The Student News Site of Tarrant County College

The Collegian

The Student News Site of Tarrant County College

The Collegian

The Student News Site of Tarrant County College

The Collegian

Curator creates artistic environments

SE art exhibit curator Christopher Blay arranges exhibits around a central theme. He tries to present the art in ways that make students think about their own art.
Georgia Phillips/The Collegian
SE art exhibit curator Christopher Blay arranges exhibits around a central theme. He tries to present the art in ways that make students think about their own art. Georgia Phillips/The Collegian

By Karen Gavis/se news editor

Today it is green tea. But more often, coffee is the silent companion of a man as unique as the art that surrounds him.

In an obscure, dimly lit office just behind SE Campus Art Corridor ll, he gazes at images of paintings on the computer as he prepares the next exhibit. A smooth, bare wooden model resembling a featureless doll and missing a left foot rests against a wall while Spanish classical music wafts through the silence.

Meet curator and instructional assistant Christopher Blay, whose typical day may include calling artists, looking online to determine upcoming art exhibits, planning future exhibits and assisting in the Macintosh lab. Occasionally, he can be seen picking up trash in the art corridor.

“My philosophy about curating is trying to find a way to communicate, in a non-academic way, art that exists in an institution,” he said.

When preparing for an exhibit, Blay’s method is pretty straightforward. He will usually view images first, then follow up with a studio visit to get a sense of which pieces will work and what ideas the exhibit will explore, he said.

Part of his job is putting an artist’s work into context. In doing so, he proposes a theme and then places either an artist’s or a combination of artists’ work around that theme.

Most of the work in the art corridor comes from working artists with a national or international connection to the arts, Blay said. However, Art Corridor l is primarily used to exhibit the work of emerging TCC artists.

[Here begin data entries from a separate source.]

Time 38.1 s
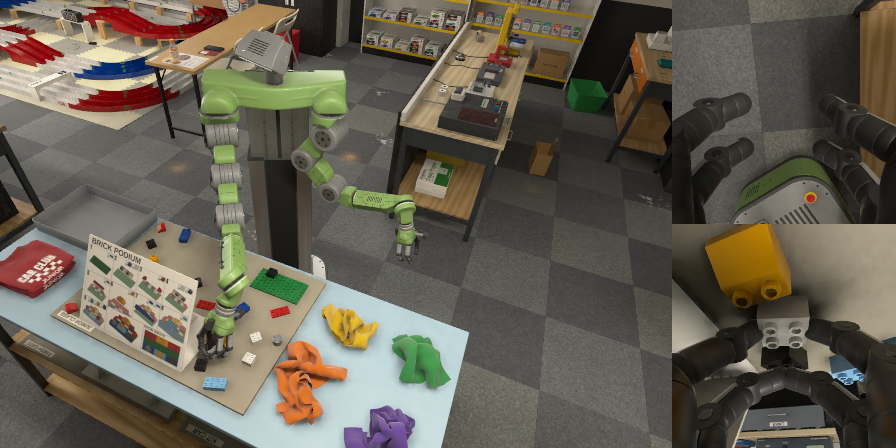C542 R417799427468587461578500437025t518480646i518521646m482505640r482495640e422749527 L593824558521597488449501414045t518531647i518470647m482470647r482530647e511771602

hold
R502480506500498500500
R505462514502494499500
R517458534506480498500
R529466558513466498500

Blay’s main goal, he said, is to expose students to the possibilities of what art can be while complementing what they are learning in their studio classes.

A broader goal is to continue the strong TCC tradition of being part of a greater art community.

“I look for ideas and contexts that are complex enough to give you pause and accessible enough to elicit a genuine response,” he said. “Art is about ideas. We communicate at a deeper level when we try to streamline our ideas and ourselves into images and objects that can’t themselves give a literal and direct reference to our deeper selves.”

Blay not only curates the art of others, but he creates and exhibits his own art as well. Moreover, he created the Haltom City Stories Project, which, according to his blog, was conducted last fall and preserved some Haltom City residents’ memories on video.

“I’m an installation artist, and my work is primarily a response to philosophical issues in photography and the nature of images and image-making in a world of increasingly mediated experiences,” he said.

SE art exhibit curator Christopher Blay arranges exhibits around a central theme. He tries to present the art in ways that make students think about their own art.
Georgia Phillips/The Collegian

A few of the artists Blay admires are Robert Rauschenberg, Anselm Kiefer and Richard Tuttle. While there have been many great eras of art, when pinpointing a particular era that attracts him, Blay favors German Expressionism.

“In the context of the time it was created, it was a very strong departure from what had come before. It was very dramatic,” he said.

A former TCC student, Blay graduated from Texas Christian University with a degree in fine arts. He studied with the late Peter Feresten, whose work is currently on exhibit in Art Corridor ll.

“Peter and Richard [Doherty, NE photography associate professor] were kind of my first introduction into art,” he said.

Doherty said Blay was a productive and creative student whose solutions to visual problems Doherty assigned him were thoughtful and philosophical in nature. As a result, he became a role model in his foundation photography classes and the department in general.

“It is always a pleasure to have students like Chris who challenge traditions and push their art to the next level,” he said.

Blay said he began working with conceptual and installation art a few years after graduating from TCU. He does not see himself doing anything else besides working in the fine arts.

“I think art is my career,” he said. “I will be making things and doing things and putting things together as long as ever.”

Blay’s children are artistic as well. Kera, 21, is a graduating college senior majoring in theater. Christie, 13, acts and sings and has won a medal for her drawings while Aaron, 19, is into music.

Although not a follower of trends, Blay thinks the trends toward electronic art raise some important philosophical questions. For instance, what is classified as art?

“The thing that sticks to the wall is what art is,” he said.

SE director of dual credit, career and campus services Michael Cinatl said Blay’s eye for color and composition are stellar. Additionally, he is one of the most easygoing and team-oriented individuals he has ever worked with.

Others agree.

“He’s great to work with,” said fine arts chair Gregory Dewhirst. “He’s pretty laid-back.”

And as he sits perusing art, tea steeping to the sound of Manuel de Falla, it appears so.